Noise sensitivity and variance lower bound for minimal left-right crossing of a square in first-passage percolation (2505.03211v1)

Abstract: We study first-passage percolation on $\mathbb Z ^2$ with independent and identically distributed weights, whose common distribution is uniform on ${a,b}$ with $0<a<b<\infty $. Following Ahlberg and De la Riva, we consider the passage time $\tau (n,k)$ of the minimal left-right crossing of the square $[0,n]^2$, whose vertical fluctuations are bounded by $k$. We prove that when $k\le n^{1/2-\epsilon}$, the event that $\tau (n,k)$ is larger than its median is noise sensitive. This improves the main result of Ahlberg and De la Riva which holds when $k\le n^{1/22-\epsilon }$. Under the additional assumption that the limit shape is not a polygon with a small number of sides, we extend the result to all $k\le n^{1-\epsilon }$. This extension follows unconditionally when $a$ and $b$ are sufficiently close. Under a stronger curvature assumption, we extend the result to all $k\le n$. This in particular captures the noise sensitivity of the event that the minimal left-right crossing $T_n=\tau (n,n)$ is larger than its median. Finally, under the curvature assumption, our methods give a lower bound of $n^{1/4-\epsilon }$ for the variance of the passage time $T_n$ of the minimal left-right crossing of the square.

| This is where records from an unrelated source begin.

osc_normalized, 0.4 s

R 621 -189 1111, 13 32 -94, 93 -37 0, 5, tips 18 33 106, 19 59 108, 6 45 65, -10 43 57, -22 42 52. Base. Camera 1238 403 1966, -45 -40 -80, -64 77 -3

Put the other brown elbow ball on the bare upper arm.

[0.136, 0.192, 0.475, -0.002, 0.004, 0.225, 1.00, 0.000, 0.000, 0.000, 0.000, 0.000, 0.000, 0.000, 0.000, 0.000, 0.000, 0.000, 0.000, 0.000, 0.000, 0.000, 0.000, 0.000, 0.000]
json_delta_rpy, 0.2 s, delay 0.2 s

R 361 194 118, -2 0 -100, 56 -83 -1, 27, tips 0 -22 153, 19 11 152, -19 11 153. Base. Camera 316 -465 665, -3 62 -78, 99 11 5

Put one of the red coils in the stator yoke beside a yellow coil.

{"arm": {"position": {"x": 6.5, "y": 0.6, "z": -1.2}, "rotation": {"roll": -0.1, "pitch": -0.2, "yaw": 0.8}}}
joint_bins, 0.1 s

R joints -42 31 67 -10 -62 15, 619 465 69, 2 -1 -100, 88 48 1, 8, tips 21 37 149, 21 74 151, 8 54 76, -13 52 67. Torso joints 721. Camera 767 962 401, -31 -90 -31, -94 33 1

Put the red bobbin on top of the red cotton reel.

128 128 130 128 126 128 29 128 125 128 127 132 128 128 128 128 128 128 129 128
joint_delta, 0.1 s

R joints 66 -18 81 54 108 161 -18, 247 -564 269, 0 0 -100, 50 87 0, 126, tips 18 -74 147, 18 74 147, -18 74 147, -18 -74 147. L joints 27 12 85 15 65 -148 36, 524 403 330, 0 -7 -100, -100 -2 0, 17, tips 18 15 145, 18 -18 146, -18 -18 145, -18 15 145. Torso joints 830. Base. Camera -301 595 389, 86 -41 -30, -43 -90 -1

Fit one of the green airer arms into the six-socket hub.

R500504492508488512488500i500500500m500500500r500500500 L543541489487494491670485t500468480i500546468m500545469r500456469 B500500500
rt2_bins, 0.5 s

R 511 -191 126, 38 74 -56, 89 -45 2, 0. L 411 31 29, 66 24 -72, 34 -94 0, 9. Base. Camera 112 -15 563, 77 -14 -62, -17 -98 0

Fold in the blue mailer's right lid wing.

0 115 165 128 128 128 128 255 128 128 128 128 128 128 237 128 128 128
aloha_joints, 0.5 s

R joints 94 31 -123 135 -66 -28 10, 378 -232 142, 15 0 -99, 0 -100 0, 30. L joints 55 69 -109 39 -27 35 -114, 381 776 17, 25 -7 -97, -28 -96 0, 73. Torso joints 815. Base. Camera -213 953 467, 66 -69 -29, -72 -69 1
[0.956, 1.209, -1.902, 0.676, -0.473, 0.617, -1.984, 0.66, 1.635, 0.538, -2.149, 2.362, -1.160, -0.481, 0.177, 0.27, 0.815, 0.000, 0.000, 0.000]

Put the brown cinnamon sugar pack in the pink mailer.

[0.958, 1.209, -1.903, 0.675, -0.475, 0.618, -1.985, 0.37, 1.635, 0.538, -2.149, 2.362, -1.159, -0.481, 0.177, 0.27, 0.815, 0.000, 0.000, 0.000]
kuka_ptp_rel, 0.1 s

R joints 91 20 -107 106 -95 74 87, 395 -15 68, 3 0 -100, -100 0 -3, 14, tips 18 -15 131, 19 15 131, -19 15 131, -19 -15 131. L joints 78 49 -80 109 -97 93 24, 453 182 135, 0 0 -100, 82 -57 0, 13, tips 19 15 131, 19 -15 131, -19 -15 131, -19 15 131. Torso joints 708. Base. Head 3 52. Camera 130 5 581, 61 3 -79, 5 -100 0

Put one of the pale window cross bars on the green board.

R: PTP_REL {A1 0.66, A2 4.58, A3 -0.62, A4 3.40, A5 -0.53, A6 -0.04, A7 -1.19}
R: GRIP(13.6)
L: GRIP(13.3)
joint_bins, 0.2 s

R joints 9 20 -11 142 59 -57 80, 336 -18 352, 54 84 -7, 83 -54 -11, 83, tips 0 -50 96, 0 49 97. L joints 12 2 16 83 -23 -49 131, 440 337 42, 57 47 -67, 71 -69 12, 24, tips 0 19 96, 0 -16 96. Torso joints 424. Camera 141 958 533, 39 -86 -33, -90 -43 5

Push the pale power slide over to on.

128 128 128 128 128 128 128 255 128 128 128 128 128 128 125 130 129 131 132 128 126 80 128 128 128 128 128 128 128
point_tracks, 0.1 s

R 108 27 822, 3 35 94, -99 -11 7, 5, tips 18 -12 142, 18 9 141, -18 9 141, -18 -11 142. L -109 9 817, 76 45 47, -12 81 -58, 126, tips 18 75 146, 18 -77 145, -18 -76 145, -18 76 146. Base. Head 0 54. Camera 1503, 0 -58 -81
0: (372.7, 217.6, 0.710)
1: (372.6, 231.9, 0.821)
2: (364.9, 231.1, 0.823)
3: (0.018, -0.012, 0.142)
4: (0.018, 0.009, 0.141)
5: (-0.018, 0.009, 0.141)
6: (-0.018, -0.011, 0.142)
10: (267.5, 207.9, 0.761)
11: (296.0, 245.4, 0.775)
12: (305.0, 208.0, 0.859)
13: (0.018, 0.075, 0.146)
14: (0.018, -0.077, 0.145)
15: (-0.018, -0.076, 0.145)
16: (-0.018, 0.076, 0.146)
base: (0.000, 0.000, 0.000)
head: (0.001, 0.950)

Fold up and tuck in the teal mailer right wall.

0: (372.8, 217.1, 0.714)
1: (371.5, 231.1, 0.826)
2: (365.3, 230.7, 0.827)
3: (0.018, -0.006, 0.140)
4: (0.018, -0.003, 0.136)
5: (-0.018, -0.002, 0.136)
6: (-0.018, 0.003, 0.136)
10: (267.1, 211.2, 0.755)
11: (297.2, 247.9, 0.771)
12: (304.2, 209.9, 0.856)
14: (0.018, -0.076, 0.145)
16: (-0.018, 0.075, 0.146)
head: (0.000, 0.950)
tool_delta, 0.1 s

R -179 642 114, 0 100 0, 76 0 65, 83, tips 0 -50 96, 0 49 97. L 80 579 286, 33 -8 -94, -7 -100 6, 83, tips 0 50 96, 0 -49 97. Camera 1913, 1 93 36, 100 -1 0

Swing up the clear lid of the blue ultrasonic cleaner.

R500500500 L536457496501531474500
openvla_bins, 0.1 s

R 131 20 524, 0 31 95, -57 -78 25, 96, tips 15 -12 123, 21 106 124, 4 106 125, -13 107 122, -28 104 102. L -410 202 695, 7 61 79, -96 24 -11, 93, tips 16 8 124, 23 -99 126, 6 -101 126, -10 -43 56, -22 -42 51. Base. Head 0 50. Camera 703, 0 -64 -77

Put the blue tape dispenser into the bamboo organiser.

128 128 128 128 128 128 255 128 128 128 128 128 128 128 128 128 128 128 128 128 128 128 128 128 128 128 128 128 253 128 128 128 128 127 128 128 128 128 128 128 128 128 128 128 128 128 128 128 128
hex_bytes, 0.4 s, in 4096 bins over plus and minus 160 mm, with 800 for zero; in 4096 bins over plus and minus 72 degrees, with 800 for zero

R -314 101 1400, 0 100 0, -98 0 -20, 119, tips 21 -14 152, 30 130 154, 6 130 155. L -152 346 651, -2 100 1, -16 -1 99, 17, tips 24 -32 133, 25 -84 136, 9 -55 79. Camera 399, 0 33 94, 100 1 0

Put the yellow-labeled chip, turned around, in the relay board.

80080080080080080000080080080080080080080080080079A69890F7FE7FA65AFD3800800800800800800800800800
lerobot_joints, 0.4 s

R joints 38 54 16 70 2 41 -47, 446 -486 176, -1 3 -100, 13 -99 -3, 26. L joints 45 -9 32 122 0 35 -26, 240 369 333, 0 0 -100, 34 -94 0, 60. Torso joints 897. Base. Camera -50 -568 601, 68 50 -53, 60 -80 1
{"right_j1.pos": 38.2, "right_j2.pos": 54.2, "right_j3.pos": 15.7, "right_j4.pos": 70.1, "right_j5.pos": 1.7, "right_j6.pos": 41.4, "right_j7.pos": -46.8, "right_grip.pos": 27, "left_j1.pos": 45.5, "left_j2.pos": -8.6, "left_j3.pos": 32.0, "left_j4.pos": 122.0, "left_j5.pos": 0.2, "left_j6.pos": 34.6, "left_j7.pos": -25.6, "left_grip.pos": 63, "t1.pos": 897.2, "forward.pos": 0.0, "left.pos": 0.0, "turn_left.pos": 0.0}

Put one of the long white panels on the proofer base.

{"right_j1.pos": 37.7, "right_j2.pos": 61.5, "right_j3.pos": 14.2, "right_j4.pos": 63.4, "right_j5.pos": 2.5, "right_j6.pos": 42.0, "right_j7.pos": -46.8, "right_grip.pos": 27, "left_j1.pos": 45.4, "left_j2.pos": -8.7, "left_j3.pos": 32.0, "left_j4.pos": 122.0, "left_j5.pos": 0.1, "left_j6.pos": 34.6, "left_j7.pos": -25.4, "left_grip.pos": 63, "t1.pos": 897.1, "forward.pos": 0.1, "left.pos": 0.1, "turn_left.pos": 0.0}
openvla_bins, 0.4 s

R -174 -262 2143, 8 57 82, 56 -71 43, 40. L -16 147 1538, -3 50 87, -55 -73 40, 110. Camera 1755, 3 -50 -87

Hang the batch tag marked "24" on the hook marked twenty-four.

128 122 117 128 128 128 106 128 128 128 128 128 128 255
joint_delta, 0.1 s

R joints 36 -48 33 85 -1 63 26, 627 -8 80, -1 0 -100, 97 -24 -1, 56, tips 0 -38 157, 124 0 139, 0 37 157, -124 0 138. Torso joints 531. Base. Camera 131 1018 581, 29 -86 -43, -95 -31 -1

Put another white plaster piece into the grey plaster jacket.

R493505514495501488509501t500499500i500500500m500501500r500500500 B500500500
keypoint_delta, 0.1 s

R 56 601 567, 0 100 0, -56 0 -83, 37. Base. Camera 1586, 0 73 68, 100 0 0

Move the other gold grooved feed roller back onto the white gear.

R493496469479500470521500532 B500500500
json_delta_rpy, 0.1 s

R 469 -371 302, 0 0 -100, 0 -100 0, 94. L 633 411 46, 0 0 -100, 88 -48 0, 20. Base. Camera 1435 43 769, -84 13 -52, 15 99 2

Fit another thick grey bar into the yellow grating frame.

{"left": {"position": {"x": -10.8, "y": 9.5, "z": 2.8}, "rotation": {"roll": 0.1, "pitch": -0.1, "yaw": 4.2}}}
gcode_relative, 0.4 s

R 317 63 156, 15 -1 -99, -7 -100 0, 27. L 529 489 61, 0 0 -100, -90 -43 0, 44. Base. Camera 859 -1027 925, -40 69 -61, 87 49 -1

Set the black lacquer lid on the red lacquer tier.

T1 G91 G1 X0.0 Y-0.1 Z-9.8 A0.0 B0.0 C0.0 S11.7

We prove the last bound also for absolutely continuous weight distributions, generalizing a result of Damron--Houdr\'e--\"Ozdemir, which holds only for the exponential distribution. Our approach differs from the previous works mentioned above; the key idea is to establish a small ball probability estimate in the tail by perturbing the weights for tail events using a Mermin--Wagner type estimate.